Qui contrôle la graine contrôle le monde. La domestication des plantes remonte aux VIIIe siècle avant Jésus-Christ et depuis ces temps immémoriaux, les paysans utilisent les produits qu’ils récoltent pour en prélever les graines et renouveler les stocks pour la saison suivante. Ce qui semble être d’une logique agraire sans faille est aujourd’hui un délit.
En 2010, deux chercheurs de l’Institut National Recherche Agronomique, Léon Guéguen et Gérard Pascal, ont publié une étude qui affirme que «la réduction des intrants chimiques, qui favorise la production par la plante de substances anti-oxydantes bénéfiques, favorise aussi celle de métabolites secondaires et toxines naturelles dont l’innocuité n’est pas garantie».

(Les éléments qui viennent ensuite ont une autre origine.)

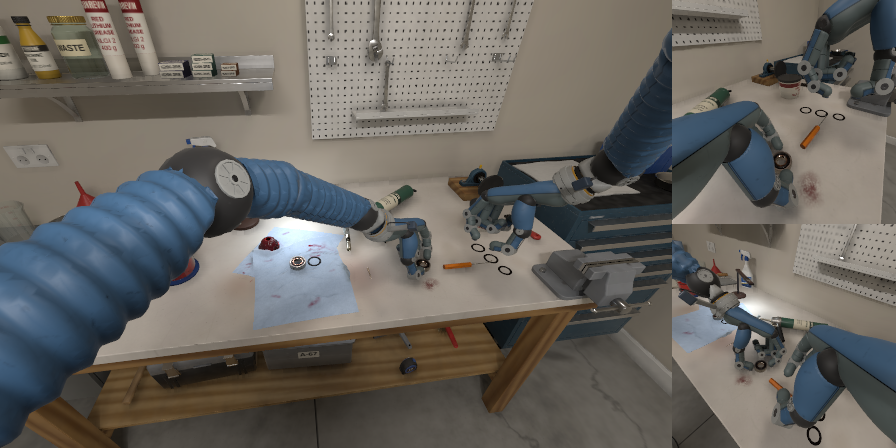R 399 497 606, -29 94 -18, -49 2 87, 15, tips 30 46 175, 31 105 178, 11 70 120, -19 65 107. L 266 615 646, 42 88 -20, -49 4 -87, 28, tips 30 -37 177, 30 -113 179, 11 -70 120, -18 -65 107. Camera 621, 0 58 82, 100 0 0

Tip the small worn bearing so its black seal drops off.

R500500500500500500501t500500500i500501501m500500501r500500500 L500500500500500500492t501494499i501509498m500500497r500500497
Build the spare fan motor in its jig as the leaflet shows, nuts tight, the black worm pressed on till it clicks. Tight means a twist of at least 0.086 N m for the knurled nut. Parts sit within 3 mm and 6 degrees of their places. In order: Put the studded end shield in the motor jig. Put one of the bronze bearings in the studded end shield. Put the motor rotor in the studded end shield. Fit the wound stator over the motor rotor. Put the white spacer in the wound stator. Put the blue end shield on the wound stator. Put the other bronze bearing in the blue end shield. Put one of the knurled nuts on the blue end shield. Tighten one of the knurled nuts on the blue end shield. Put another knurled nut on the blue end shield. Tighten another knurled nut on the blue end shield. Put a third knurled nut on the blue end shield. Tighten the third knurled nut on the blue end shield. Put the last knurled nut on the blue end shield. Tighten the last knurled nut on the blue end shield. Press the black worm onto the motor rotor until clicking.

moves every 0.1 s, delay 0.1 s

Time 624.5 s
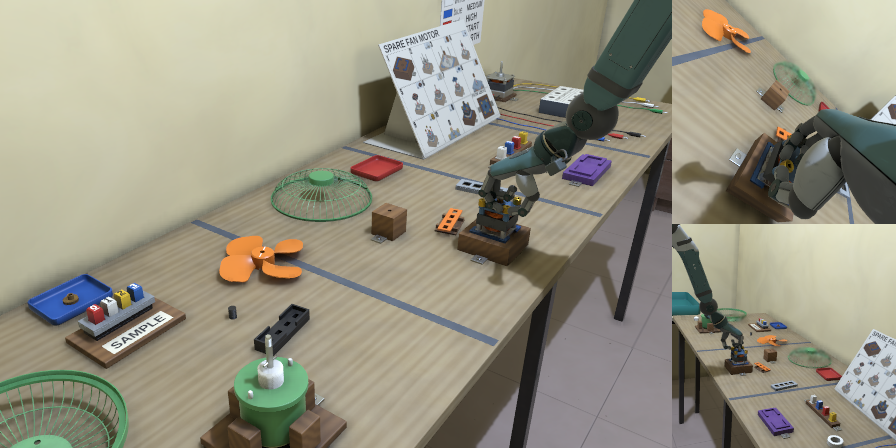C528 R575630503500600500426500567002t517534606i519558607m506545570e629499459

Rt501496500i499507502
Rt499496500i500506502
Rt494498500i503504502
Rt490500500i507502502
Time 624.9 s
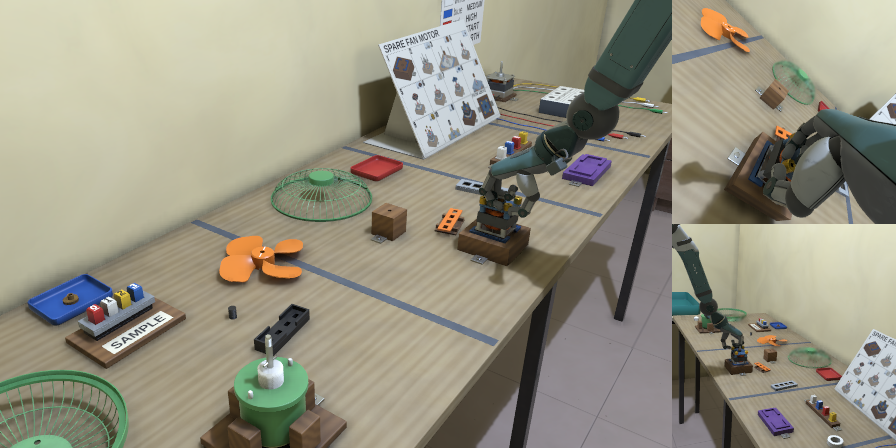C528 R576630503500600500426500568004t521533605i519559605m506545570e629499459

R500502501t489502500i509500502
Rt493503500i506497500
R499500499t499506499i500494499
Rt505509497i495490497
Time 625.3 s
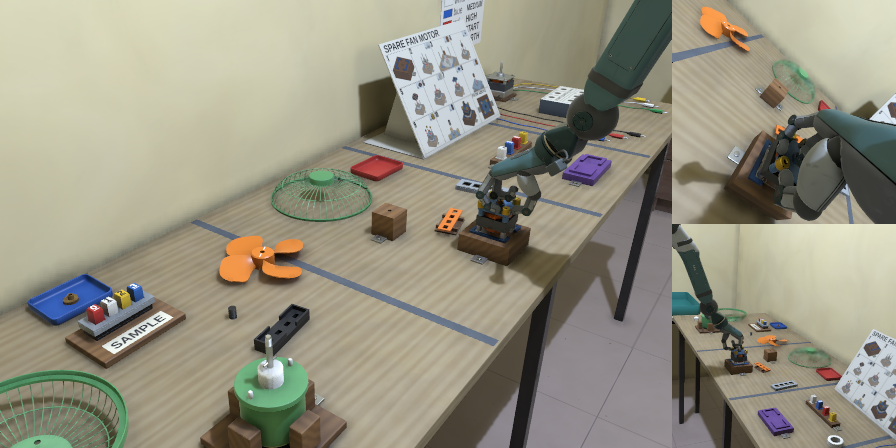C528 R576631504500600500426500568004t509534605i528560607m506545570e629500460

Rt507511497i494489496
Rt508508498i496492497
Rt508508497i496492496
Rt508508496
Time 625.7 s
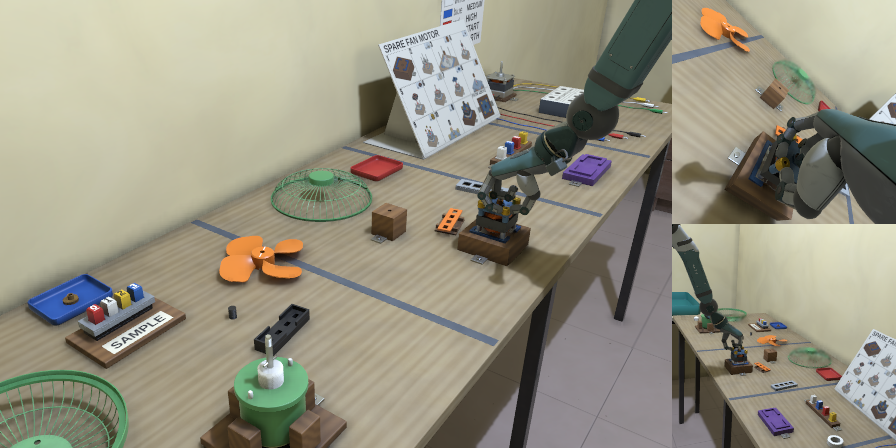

En clair, si vous arrêtez d’asperger de pesticides vos cultures, elles développeront elles-mêmes des toxines potentiellement dangereuses, donc mieux vaut en rester aux pesticides. Les deux ingénieurs ne s’arrêtent pas là : «tous les aliments produits en plein-air, dont la viande, le lait et les œufs AB, sont les plus exposés aux contaminations chimiques microbiennes et parasitaires provenant de l’environnement». Vive poules et porcs élevés en batterie, éclairés aux néons, bourrés d’antibiotiques et gavés aux aliments de synthèse !
On pourrait penser que ces propos émanent d’une multinationale tel que Monsanto, mais c’est l’INRA qui publie ce type de rapport. Léon Guéguen et Gérard Pascal sont par ailleurs des membres éminents du conseil d’administration de l’Institut français pour la nutrition (IFN), qui comprend notamment des représentants de l’industrie agroalimentaire comme Nestlé ou Danone. Si l’INRA est à l’origine un organisme dépendant de l’Etat, 80% ses budgets proviennent de fonds privés, généralement de l’industrie agroalimentaire.
En décembre 2011, les deux chercheurs ont présenté leur étude à l’Assemblée pour entériner un projet de loi sur la distribution des semences en France. Le texte a été voté, ce qui a provoqué l’incompréhension du monde paysan, notamment ceux qui ne sont pas en conventionnel à l’instar des agriculteurs qui ont des exploitations en bio. L’interdiction du potager, c’est ce qu’on peut appeler la privatisation du vivant poussée à l’extrême. Le marché des semences, dans un pays agricole comme la France, représenterait des dizaines de millions d’euros par an.